Linear modeling was performed to assign t statistics to each gene with respect to SCZ or BD(+), and GSEA was performed to identify Gene Ontology (GO) terms or BioCarta, KEGG or Reactome pathways with significant coordinate regulation in either or both disease states. Groups of significant gene sets representing several pathways or processes were selected, and the expression of the genes in any of the “leading edges” of each set (i.e., the genes that contributed the most to the significance of the result)is shown across all subjects (including non-psychotic BD, which was not included in the analysis). Rows and columns correspond to genes and samples, respectively. Expression values were scaled by z-normalizing expression values to a mean of zero and standard deviation of one across all samples in each row, with red and blue indicating z-scores ≥ 2 or ≤ −2, respectively. Genes are arranged in descending order from top to bottom by the magnitude of the t statistic used to rank genes for GSEA. Gene sets are grouped according to theme: (A) BMP signaling; (B) astrocyte differentiation; (C) glutamate metabolism and secretion; (D) cerebral cortex development; (E) TGFβ signaling. The membership of each gene in the leading edge of each gene set for each disease state (SCZ or BD(+)) in each analysis is denoted in a separate color (orange or yellow) for each gene set in each panel.

Figure 2:. Collagen gene sets are coordinately regulated downstream of TGF-beta with respect to brain laterality in a disease-dependent manner.

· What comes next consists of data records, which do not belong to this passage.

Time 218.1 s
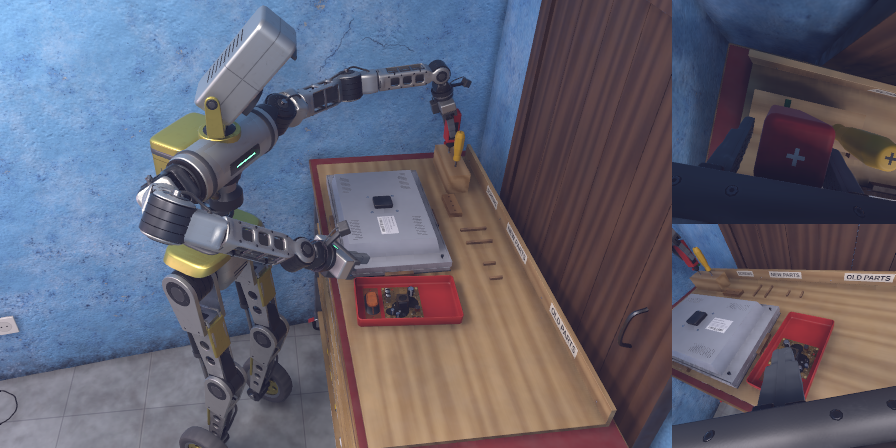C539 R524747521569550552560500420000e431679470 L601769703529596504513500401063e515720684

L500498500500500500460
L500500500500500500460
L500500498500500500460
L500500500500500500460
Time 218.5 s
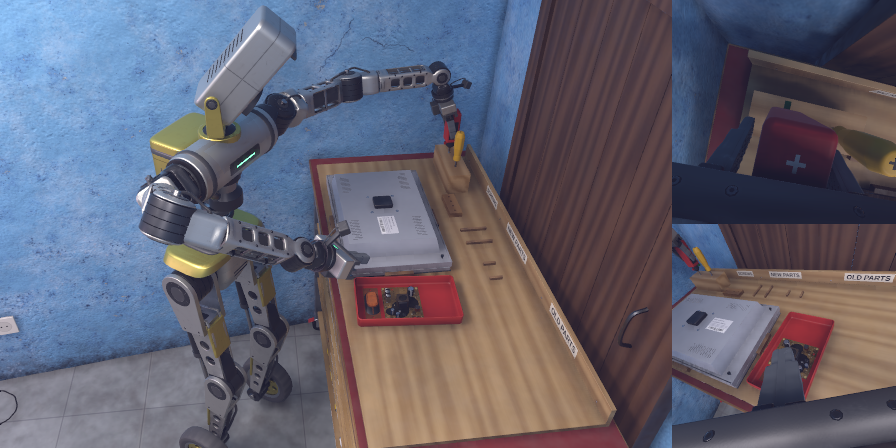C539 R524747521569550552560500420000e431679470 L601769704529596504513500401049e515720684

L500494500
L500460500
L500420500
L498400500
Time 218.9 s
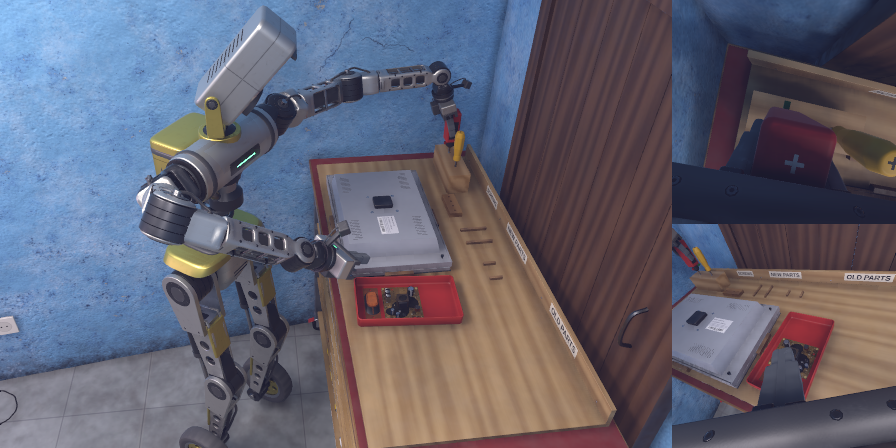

(A) Leading edges of collagen-related gene sets with significant interaction between SCZ or BD(+) with laterality. Linear modeling was performed to assign t statistics to each gene with respect to the interaction of SCZ or BD(+) with laterality, and GSEA was performed to identify Gene Ontology (GO) terms or BioCarta, KEGG or Reactome pathways with coordinate regulation in either or both disease states with respect to laterality that differs significantly from that in controls. The expression of the genes in any of the “leading edges” of each set (i.e., the genes that contributed the most to the significance of the result) is shown across all subjects (including non-psychotic BD, which was not included in the analysis). Rows and columns correspond to genes and samples, respectively. Expression values were scaled by z-normalizing expression values to a mean of zero and standard deviation of one across all samples in each row, with red and blue indicating z-scores ≥ 2 or ≤ −2, respectively. Genes are arranged in descending order from top to bottom by the magnitude of the t statistic used to rank genes for GSEA. The membership of each gene in the leading edge of each gene set for each disease state (SCZ or BD(+)) in each analysis is denoted in a separate color (orange or yellow) for each gene set. (B) Mechanistic network of TGFB2-driven regulation of genes with significant SCZ:laterality interaction. Ingenuity Pathway Analysis was used to predict upstream regulators of the 265 genes with SCZ:laterality p< 0.05 and called Present in ≥ 3 samples. TGFB2 and SMAD3 were predicted to be activated, and SMAD7 was predicted to be inhibited, leading to coordinate downregulation of genes such as collagens in the right brain of controls only.

Figure 3:. Validation of NR2E1 and TGFB2 gene expression by qPCR.

Relative expression of (A) NR2E1 (n=100) and (B) TGFB2 (n=102), normalized to beta-actin, divided by disease state and brain laterality. The mean of each group is indicated by a heavy gray line. Filled circles indicate samples that were profiled by gene expression microarray.

Figure 4:. Measurement of TGFB2 DNA methylation by qPCR.

(A) Location of two qPCR amplicons (site 1 and site 2) in the TGFB2 locus. (B, C) Measurement of 5-methylcytosine (5-mC) at each site (site 1: n=103 samples total; site 2: n=90 samples total), divided by disease state and brain laterality. The mean of each group is indicated by a heavy gray line. Filled circles indicate samples that were profiled by gene expression microarray.